Ann Widdecombe

Ann Widdecombe is a renowned author and British politician, serving as a Conservative Party MP from 1987 to 2010. She is also known for her appearances on reality TV shows like Strictly Come Dancing.

The Big Mac degrees will count for nothing

IN THE latest in a long series of largely unsucc­essful initiatives to provide skills to Britain’s workforce McDonald’s will award its own qual­ifications equal to GCSEs, A-levels and even degrees in studies such as fast-food rest­aurant management.

A Mc A Level is worthless put education back in schools A Mc A-Level is worthless - put education back in schools

Net­work Rail will award the equivalent of PhDs in health and safety and technical issues.

In other words ministers are so desperate that you will soon be able to get a doctorate in furnishing a dolls’ house.

Everyone must have certificates even if it means that all you have to do is order the right number of burgers. Yet half the ­people who work in fast-food outlets  cannot add up a bill without resorting to a calculator or converse with customers in intelligible English – or at least so it seems on the occasions when I fancy a quick snack.
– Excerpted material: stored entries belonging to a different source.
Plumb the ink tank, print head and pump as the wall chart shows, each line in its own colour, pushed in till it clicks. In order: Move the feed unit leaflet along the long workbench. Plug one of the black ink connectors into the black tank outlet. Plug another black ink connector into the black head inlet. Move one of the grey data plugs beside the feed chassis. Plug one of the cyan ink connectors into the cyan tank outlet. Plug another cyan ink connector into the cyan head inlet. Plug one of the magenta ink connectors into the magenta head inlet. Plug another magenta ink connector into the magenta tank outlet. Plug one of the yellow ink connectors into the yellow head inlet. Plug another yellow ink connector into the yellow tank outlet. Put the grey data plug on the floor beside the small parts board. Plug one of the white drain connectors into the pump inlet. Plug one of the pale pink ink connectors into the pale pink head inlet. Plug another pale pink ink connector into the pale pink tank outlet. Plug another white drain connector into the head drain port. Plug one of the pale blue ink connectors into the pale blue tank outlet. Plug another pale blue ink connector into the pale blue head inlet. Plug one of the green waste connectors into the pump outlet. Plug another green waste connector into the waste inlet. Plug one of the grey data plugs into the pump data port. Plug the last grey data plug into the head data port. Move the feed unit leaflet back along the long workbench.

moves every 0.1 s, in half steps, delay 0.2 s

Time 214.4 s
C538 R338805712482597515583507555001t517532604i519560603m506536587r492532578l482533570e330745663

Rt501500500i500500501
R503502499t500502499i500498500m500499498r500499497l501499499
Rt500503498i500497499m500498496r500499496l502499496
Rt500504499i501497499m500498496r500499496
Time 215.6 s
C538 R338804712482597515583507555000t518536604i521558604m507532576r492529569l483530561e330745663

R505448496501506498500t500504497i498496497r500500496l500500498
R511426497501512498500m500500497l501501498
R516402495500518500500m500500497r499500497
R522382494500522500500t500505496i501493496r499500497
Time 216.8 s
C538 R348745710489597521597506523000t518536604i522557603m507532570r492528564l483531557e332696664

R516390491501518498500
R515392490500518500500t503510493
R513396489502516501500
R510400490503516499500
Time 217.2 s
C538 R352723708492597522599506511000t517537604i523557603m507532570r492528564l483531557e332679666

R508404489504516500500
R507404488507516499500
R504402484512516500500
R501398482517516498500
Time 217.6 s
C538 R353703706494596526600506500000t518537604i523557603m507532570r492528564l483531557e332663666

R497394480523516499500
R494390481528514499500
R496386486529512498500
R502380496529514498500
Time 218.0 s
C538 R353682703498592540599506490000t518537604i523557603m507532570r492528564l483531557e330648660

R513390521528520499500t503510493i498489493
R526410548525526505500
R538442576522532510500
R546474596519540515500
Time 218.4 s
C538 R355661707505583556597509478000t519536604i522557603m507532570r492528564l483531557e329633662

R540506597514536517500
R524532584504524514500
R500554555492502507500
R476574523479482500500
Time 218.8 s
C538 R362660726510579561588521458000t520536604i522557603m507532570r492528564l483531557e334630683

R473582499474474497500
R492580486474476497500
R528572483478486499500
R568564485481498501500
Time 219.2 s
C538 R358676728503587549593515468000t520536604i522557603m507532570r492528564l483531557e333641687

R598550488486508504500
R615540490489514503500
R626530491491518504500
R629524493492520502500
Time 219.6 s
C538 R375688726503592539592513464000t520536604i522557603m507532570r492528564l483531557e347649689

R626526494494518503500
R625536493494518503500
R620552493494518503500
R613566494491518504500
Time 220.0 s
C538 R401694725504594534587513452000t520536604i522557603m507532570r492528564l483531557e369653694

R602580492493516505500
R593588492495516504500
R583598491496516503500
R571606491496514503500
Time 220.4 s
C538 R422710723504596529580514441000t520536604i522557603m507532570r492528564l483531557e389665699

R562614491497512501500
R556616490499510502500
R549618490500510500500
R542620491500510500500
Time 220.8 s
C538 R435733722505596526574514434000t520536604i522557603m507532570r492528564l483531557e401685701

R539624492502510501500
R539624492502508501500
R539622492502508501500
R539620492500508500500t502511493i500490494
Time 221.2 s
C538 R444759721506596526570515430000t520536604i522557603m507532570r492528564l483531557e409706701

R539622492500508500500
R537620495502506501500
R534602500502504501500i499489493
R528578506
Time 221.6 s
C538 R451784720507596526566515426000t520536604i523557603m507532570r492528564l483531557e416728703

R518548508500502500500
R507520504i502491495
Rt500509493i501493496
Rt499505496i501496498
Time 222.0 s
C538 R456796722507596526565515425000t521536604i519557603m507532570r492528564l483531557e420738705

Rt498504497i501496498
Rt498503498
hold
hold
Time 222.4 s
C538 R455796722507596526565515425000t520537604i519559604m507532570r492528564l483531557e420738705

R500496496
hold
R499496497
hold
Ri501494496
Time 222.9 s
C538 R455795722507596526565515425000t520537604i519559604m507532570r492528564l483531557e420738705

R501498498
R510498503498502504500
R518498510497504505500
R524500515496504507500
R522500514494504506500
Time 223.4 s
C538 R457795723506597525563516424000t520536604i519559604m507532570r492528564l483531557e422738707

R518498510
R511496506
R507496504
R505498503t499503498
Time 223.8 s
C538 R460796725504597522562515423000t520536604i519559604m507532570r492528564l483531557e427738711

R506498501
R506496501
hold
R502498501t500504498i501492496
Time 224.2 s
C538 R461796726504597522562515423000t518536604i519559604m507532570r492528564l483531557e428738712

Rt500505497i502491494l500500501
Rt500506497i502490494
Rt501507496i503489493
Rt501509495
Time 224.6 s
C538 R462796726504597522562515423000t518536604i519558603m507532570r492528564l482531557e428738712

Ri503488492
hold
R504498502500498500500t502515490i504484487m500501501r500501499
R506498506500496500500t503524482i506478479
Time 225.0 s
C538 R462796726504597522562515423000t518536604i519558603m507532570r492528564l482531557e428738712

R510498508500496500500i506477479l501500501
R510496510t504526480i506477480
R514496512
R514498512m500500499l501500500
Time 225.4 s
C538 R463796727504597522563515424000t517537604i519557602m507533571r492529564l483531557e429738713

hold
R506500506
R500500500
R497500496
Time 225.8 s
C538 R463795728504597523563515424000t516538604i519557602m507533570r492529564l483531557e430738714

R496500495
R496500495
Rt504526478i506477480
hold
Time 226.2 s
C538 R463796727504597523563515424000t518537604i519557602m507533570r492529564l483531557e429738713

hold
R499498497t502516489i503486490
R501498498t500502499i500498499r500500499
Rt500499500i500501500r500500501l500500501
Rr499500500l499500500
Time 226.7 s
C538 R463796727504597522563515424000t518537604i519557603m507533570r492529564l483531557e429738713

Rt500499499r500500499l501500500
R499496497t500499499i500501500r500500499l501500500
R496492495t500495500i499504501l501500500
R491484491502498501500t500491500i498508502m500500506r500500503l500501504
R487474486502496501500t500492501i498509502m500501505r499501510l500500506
Academic and vocational qualifications are different and always have been and there can only occasionally be sense in offering equivalence between the two. Yet for decades successive governments have bel­ieved that the answer to encouraging young Brits to train is “parity of esteem” which is jargon for “the plumber is as clever as the maths teacher”, when the reality is that there are huge shortages of labour in both plumbing and maths teaching.

The Conservatives turned first-class polytechnics into third-class universities. Labour has introduced the ludicrous target of 50 per cent of all school leavers going to university with the result that grade inflation is rampant and young people are leaving university with Mickey Mouse degrees, few prospects and much debt.

There are and have always been three types of school leaver. The first group is the academic who deserve the most demanding education available with no prisoners taken when it comes to passing or failing.

The second group is the vocat­ional who prefer wiring a plug to reading Tacitus. They do not want to stay in full-time study but they are still serious about making the most of their abilities and they deserve apprenticeships and skills training to world class standards. They do not need a degree: they need a well-respected qualification and want to earn while getting it.

Finally there are those who merely want to earn. They do not want to study, just get paid. Inevitably they will earn less than the maths teacher or plumber but that will not matter to them as long as they can have some ready money now.

In the years to come there will be some shifting about between groups. The 16-year-old who opted for McDonald’s and immediate money may be the 25-year-old who does a management course. The biochem­ist becomes a builder.

The plumber sets up his own business and gradually does less plumbing and more accountancy and administration.

On the whole, however, people stick roughly within their grouping not because anyone says so but because it is what they have voluntarily chosen and what they still prefer. No amount of pseudo degrees will make any difference.

Nor is there anything new in being trained on the job. You can enter Marks & Spencer as a counter assistant and finish as a senior manager. Bosses tend to select the able and willing and move them up.

The empl­oyees do not need bits of paper to prove their worth let alone bits of paper purporting to prove equiv­alence to academic qualifications.

Nothing is a substitute for a ­proper education, for being taught to read and write fluently, for grasping basic maths, for learning early what you are and are not good at.

Yet today standards of literacy and numeracy are appalling while grade inflation, inappropriate praise and silly courses at university give youngsters an exaggerated view of their own abilities.

Instead of worrying about fast-food management certificates, gov­ern­ment should worry about putting the education back into schools.